The RuntimeSessionController manages the full session lifecycle. It holds references to the active session, its manifest, and backend-specific state.

Starting a Session

start_runtime_session() takes a LaunchPlan and:

  1. Resolves the backend implementation from LaunchPlan.backend.
  2. Creates the tmux session or native headless controller for maintained local/headless backends.
  3. Injects the role via the backend-specific injection strategy.
  4. Persists the session manifest to disk.
  5. Returns the active InteractiveSession.

Resuming a Session

resume_runtime_session() reattaches to an existing session from a persisted manifest. The resume mechanism is backend-specific:

  • local_interactive: Reattaches to the existing tmux session.
  • codex_headless: Uses resume <thread_id> to continue the Codex thread.
  • claude_headless: Uses --continue to resume the Claude session.
  • gemini_headless: Uses --resume <persisted-session-id> to resume the Gemini session in the same recorded working directory/project context.

Sending Prompts

Once a session is running, send_prompt() delivers a user prompt to the agent and returns the response. For local_interactive sessions, this sends keystrokes to the tmux pane. For headless backends, this invokes the CLI tool with the prompt as an argument.

Stopping a Session

terminate() stops the agent process and close() cleans up session resources. For tmux-backed sessions, this kills the tmux session.

Role Injection

Role injection is backend-specific and handled during launch plan construction in launch_plan.py:

Backend Injection Strategy
codex_headless / codex_app_server Native developer instructions when the role prompt is non-empty
claude_headless Native appended system prompt plus a bootstrap message when the role prompt is non-empty
gemini_headless Bootstrap message when the role prompt is non-empty
local_interactive Tool-dependent native injection or bootstrap, skipped when the role prompt is empty

The role content comes from the role package (roles/<role>/system-prompt.md) in the agent definition directory.

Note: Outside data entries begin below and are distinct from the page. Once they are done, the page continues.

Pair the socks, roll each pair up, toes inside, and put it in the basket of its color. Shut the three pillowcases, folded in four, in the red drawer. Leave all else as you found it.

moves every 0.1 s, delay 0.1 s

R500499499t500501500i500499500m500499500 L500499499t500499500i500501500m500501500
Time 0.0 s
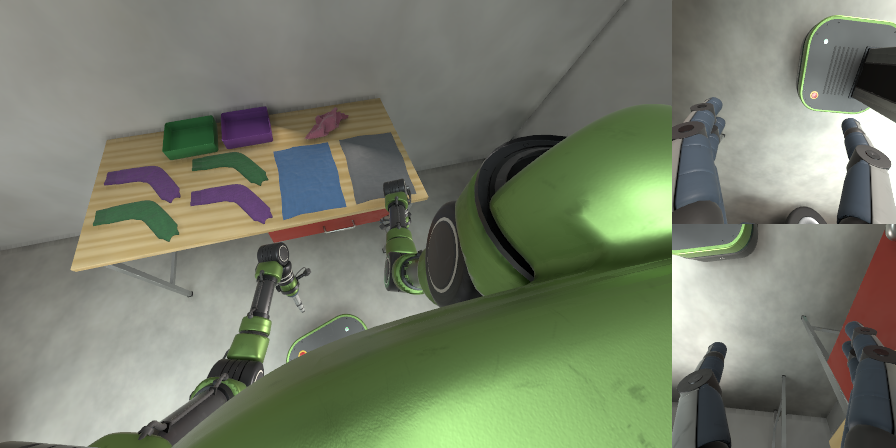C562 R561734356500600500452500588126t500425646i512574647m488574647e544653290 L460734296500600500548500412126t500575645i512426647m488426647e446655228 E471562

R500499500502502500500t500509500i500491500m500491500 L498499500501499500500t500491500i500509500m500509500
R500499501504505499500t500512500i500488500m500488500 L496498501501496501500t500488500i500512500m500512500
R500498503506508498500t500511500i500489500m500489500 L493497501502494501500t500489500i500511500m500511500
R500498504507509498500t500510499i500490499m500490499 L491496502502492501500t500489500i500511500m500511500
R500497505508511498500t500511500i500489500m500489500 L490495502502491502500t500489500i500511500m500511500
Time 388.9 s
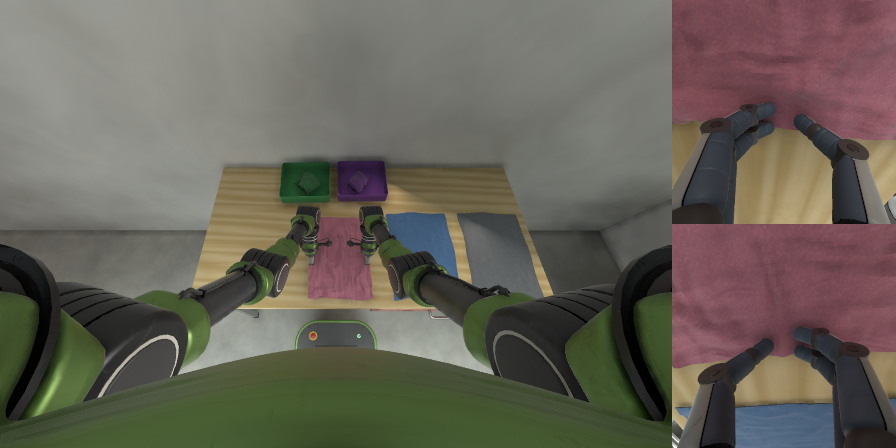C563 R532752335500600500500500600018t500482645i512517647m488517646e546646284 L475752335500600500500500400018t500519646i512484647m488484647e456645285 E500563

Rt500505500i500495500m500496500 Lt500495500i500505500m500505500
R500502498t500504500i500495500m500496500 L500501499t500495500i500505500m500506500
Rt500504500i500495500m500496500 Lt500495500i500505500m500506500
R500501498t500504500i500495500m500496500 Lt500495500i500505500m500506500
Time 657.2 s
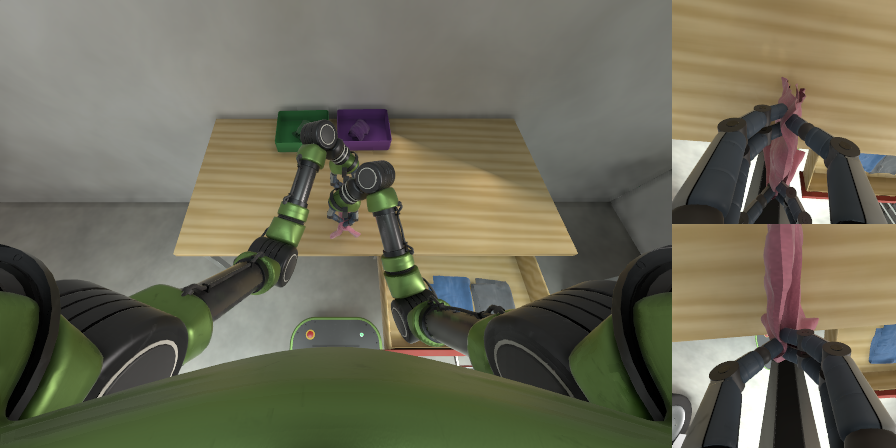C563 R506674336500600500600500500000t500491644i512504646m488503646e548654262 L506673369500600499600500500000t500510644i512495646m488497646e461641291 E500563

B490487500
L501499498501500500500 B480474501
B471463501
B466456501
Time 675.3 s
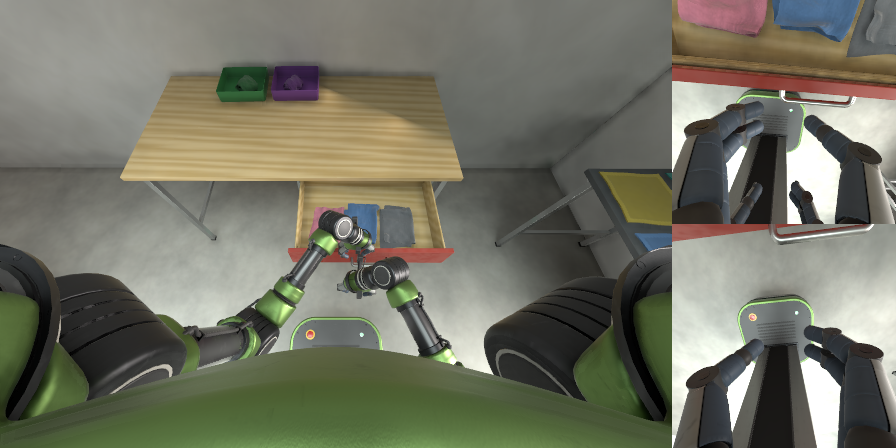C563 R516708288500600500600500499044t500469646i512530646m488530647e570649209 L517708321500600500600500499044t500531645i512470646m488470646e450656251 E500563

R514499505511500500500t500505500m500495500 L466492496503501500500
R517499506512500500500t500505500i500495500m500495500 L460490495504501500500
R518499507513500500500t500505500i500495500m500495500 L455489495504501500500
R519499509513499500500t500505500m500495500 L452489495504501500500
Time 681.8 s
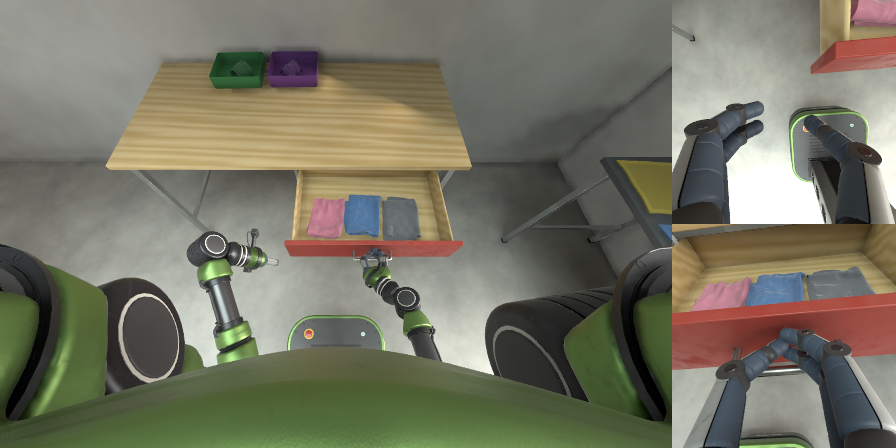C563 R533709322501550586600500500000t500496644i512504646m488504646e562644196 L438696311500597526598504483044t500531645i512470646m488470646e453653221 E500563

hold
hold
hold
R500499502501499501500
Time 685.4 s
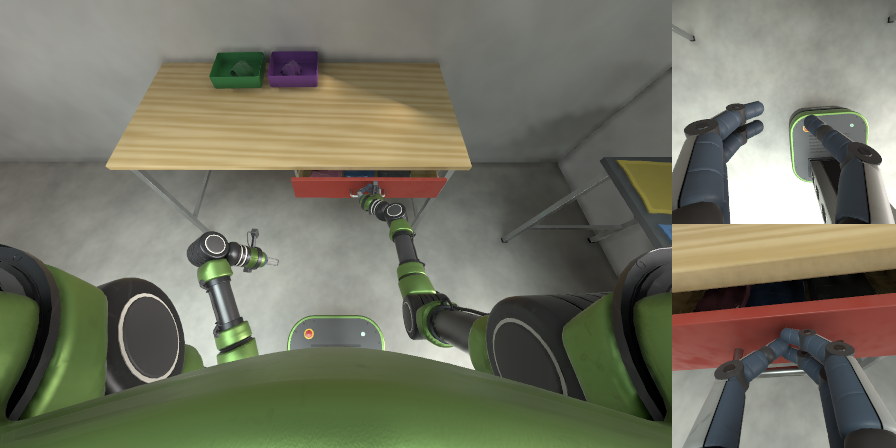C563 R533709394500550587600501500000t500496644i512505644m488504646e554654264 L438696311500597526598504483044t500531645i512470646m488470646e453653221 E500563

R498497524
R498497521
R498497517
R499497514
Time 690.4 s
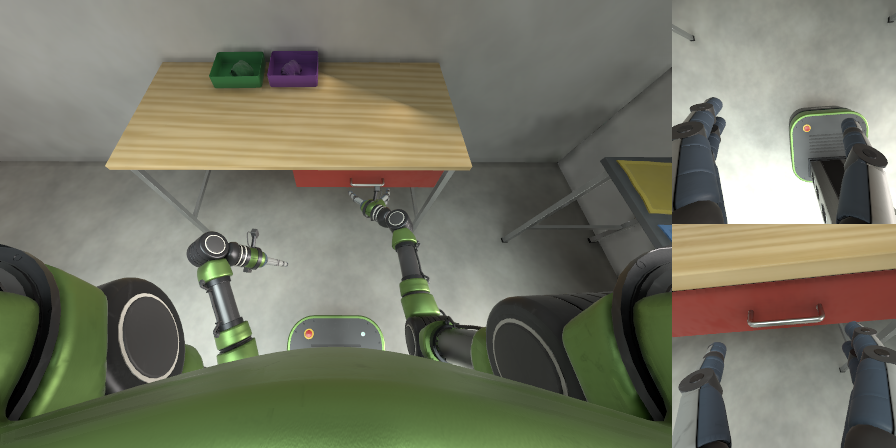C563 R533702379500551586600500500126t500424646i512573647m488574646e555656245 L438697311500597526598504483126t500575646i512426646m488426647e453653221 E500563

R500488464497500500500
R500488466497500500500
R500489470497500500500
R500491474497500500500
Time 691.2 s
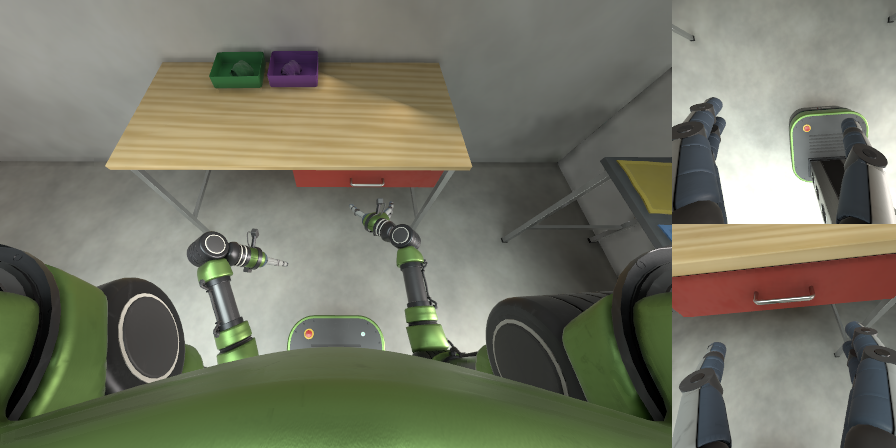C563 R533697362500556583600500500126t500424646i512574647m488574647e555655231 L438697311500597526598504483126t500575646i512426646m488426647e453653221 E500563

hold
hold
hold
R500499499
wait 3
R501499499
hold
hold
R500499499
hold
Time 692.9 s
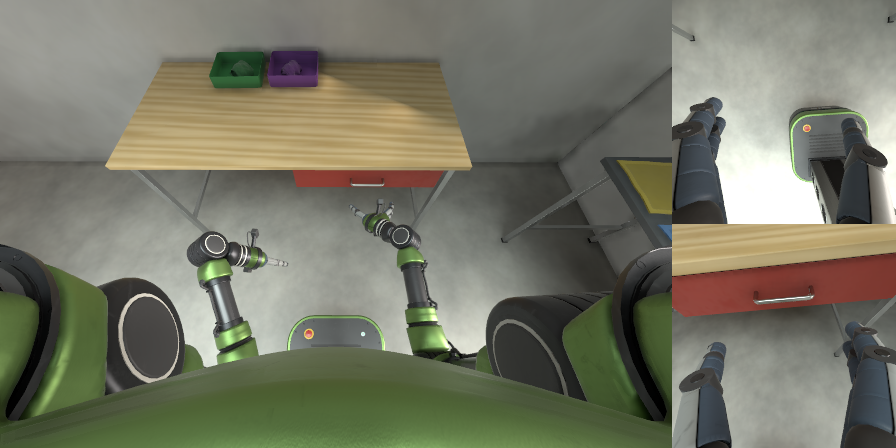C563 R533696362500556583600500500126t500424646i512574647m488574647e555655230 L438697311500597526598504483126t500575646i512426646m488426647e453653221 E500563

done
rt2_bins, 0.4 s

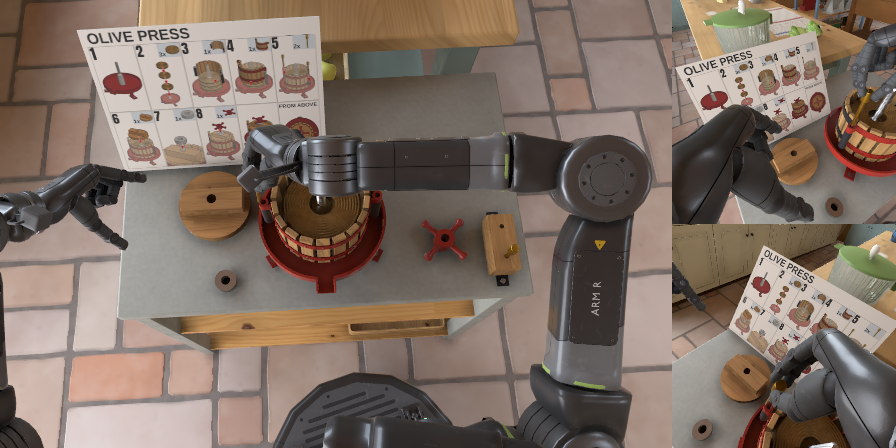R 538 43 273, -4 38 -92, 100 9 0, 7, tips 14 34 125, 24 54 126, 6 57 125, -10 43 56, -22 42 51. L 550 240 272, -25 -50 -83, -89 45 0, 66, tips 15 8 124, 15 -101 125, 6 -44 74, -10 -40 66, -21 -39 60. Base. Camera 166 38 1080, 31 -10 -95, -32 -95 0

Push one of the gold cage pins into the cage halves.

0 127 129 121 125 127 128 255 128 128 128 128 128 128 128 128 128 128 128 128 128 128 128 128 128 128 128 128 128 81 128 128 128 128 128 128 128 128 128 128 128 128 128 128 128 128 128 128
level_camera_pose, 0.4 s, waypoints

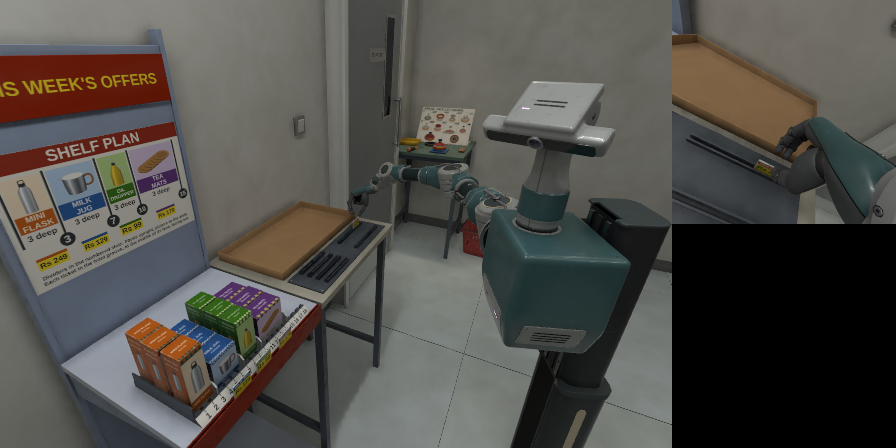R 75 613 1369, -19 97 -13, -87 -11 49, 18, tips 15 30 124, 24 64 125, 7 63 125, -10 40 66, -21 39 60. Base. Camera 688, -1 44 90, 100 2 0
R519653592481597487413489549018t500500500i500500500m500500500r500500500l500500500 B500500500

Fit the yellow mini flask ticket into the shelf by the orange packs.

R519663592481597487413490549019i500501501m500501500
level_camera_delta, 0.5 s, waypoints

Versioned Unattended Launch Policy

Unattended startup is a versioned launch policy resolved at launch time against the installed CLI version of the target tool. If the installed version does not match a known launch policy, the session fails closed rather than guessing a bootstrap strategy. This prevents silent behavioral drift when CLI tools update their interfaces.

CLI Surface

The package no longer installs houmao-cli. Use houmao-mgr for maintained runtime lifecycle, managed-agent, gateway, mailbox, credential, cleanup, and project workflows. Use houmao-passive-server for maintained API-based discovery, observation, gateway proxying, mailbox proxying, and managed-headless work.

See houmao-mgr CLI reference and houmao-passive-server.